Fig. 3. Experimental setup of the FBG interrogation system. NZDSF: Non-zero Dispersion-shifted Fiber, DCM: Dispersion Compensation Module, OA: Optical Amplifier, BFP: Band-pass Filter, TOF: Tunable Optical Filter.
Firstly, we experimentally compared the achievable measurement range when a FBG is interrogated using the proposed method (based on the amplitude comparison a1 − a2) to that using the conventional method (based of the overall power difference P1 − P2). In our setup, the overall powers Pi are obtained by substituting the photodetectors at the branches’ output by two power meters. We obtained both the maximum amplitude difference and the power difference at the output of each branch as a function of the FBG central wavelength, whose results are shown in Fig. 4(a). In this case, the Gaussian filters are set to have wavelength offsets of 1.04 nm and 1.46 nm around a central wavelength of 1549.5 nm. The first thing to note in Fig. 4(a) is that the sensitivity, i.e. the slope of the function, is higher as the filter offset increases, as expected from Eq. (5). Moreover, it is seen that the linear trend is significantly extended when using the amplitude comparison method, since residual power reflected from the FBG sidelobes is avoided as it was expected from the numerical simulations (see Fig. 2(c)).
Fig. 4. (a) Linear wavelength range comparison for different filter offsets. (b) Measured Gaussian filters and FBG reflectivity spectrum. (c) Measured amplitude comparison function and linear fit.
In the following tests we fixed the filters’ central wavelengths to λF1 = 1549 nm (branch 1) and λF2 = 1550.3 nm (branch 2). Therefore, the filters’ wavelength offset is 1.3 nm. Figure 4(b) depicts the measured Gaussian filters transfer functions and the normalized reflectivity of the sensing FBG used in the experiments. The FBG main lobe is well adjusted by a Gaussian function with bandwidth BR = 0.29 nm. The ACF for this setup is depicted in Fig. 4(c), which has been obtained from Eq. (6) by multiplying the measured filters difference data, F1 – F2, by the factor BF2/(BF2 + BR2) = 0.96. Together with the measured data it is plotted the corresponding linear fit, which presents a slope of −16.70 dB/nm.

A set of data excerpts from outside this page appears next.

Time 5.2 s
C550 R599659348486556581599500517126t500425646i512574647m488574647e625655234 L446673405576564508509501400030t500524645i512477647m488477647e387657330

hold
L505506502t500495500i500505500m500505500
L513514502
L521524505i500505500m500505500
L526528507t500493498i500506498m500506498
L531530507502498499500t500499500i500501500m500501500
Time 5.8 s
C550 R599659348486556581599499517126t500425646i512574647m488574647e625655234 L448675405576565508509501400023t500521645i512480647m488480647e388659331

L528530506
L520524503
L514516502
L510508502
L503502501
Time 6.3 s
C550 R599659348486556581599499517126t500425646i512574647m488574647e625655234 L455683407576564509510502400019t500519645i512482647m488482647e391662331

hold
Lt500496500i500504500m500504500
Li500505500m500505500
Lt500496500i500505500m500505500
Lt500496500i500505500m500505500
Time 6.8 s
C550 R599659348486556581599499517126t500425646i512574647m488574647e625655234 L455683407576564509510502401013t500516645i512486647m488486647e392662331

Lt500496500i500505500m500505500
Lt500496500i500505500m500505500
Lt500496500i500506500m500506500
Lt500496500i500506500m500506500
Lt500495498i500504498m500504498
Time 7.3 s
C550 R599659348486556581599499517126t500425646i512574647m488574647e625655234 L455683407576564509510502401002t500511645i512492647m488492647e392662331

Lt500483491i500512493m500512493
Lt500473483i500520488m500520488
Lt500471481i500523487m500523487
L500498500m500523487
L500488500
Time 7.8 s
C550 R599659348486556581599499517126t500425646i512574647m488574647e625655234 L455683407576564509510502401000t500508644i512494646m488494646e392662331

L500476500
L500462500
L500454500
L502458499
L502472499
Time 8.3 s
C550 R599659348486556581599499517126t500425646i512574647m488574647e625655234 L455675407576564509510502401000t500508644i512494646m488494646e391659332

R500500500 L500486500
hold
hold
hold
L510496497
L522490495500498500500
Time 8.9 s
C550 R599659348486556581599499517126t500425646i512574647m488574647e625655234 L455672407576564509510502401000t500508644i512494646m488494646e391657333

The wavelength-to-time mapping of the filtered FBG spectrum at the output of the two Gaussian filters is shown in Fig. 5. Specifically, Figs. 5(a) and 5(b) depict the spectral and temporal waveforms at the output of branch 1, respectively, while Figs. 5(c) and 5(d) shows the equivalent signals at the output of branch 2. The wavelength-domain signals are measured by substituting the photodetector at the branches’ output by an optical spectrum analyzer. It can be appreciated that the temporal waveform presents a shape similar to that of its spectral counterpart, but temporally inverted due to the negative sign of the dispersion parameter. Superposed to the measured waveforms it is plotted the Gaussian fit of their main lobe. As expected, the temporal width of the fitting functions is equal in both channels, and it is found to be Td = 479 ps. Wider temporal pulses lead to the potential use of lower acquisition electronics. This could be obtained either by increasing the dispersion D or by using FBGs with higher bandwidth BR.
By substituting the measured pulse width into Eq. (4) the FBG bandwidth can be retrieved in order to use the appropriate ACF without the need for a previous grating characterization stage. Moreover, although the residual sidelobes have non-negligible energy contribution (which is especially appreciated at branch 2 in Fig. 5), in the presented method the FBG sidelobes are temporally separated from the main lobe, and thus they do not contribute to the measurement, i.e. the pulse amplitude.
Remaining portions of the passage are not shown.